Szpital Powiatowy w Brzesku zakupił generator wiązki laserowej do rozkruszania kamieni w drogach moczowych. To bardzo dobra wiadomość dla pacjentów, którzy zmagają się z kamicą nerek, moczowodu i pęcherza. Ponadto Poradnia Okulistyczna wzbogaciła się o nowoczesny aparat diagnostyczny – skaningowy oftalmoskop laserowy.

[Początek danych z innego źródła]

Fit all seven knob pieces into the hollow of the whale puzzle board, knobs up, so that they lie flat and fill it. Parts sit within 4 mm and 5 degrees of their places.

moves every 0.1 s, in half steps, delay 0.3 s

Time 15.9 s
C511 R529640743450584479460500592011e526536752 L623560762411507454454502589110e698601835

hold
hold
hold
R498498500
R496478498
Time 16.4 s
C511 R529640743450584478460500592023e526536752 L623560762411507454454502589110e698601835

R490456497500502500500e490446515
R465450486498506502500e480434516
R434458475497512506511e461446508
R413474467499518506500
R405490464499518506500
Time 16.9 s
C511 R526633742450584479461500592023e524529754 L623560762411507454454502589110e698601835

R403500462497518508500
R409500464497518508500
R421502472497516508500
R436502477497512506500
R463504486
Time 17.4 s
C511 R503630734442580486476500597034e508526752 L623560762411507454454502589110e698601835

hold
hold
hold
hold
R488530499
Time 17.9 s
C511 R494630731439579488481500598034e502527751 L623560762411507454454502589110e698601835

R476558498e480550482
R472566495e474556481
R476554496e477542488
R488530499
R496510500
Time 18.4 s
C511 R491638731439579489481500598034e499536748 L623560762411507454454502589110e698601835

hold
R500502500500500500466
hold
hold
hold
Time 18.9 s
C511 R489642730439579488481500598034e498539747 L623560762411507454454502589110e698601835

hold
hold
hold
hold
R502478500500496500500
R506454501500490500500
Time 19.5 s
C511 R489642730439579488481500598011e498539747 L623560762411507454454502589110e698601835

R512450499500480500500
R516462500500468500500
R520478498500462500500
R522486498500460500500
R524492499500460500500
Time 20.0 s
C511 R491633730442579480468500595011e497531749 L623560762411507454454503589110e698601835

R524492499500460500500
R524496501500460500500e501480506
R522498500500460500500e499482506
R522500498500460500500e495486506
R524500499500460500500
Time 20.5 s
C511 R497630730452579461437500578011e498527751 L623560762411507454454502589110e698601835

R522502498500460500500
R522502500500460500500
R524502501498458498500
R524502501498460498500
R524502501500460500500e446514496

W związku z zakupem generatora wiązki laserowej do rozkruszania kamieni w drogach moczowych lekarze urolodzy przeszli szkolenie z nowym sprzętem i już operują przy wykorzystaniu tego urządzenia. W pierwszych zabiegach RIRS (małoinwazyjne leczenie operacyjne kamicy nerkowej) urologów szpitala w Brzesku szkolił i pomagał lek. med. Przemysław Zimnoch z II Kliniki Urologii CMKP w Warszawie.
Podczas zabiegów kamienie rozkruszane są laserowo, zamiast stosowanych do tej pory metod z wykorzystaniem urządzeń pneumatycznych czy ultradźwiękowych. – Wykorzystanie tej metody pozwala na kruszenie kamieni, których twardość porównywana jest do metalu – podkreśla lek. med. Marek Niekurzak, Lekarz Kierujący Oddziałem Urologii Szpitala Powiatowego w Brzesku.
Przy wykonywaniu zabiegu urządzeniem tego typu pacjenci praktycznie nie odczuwają bólu.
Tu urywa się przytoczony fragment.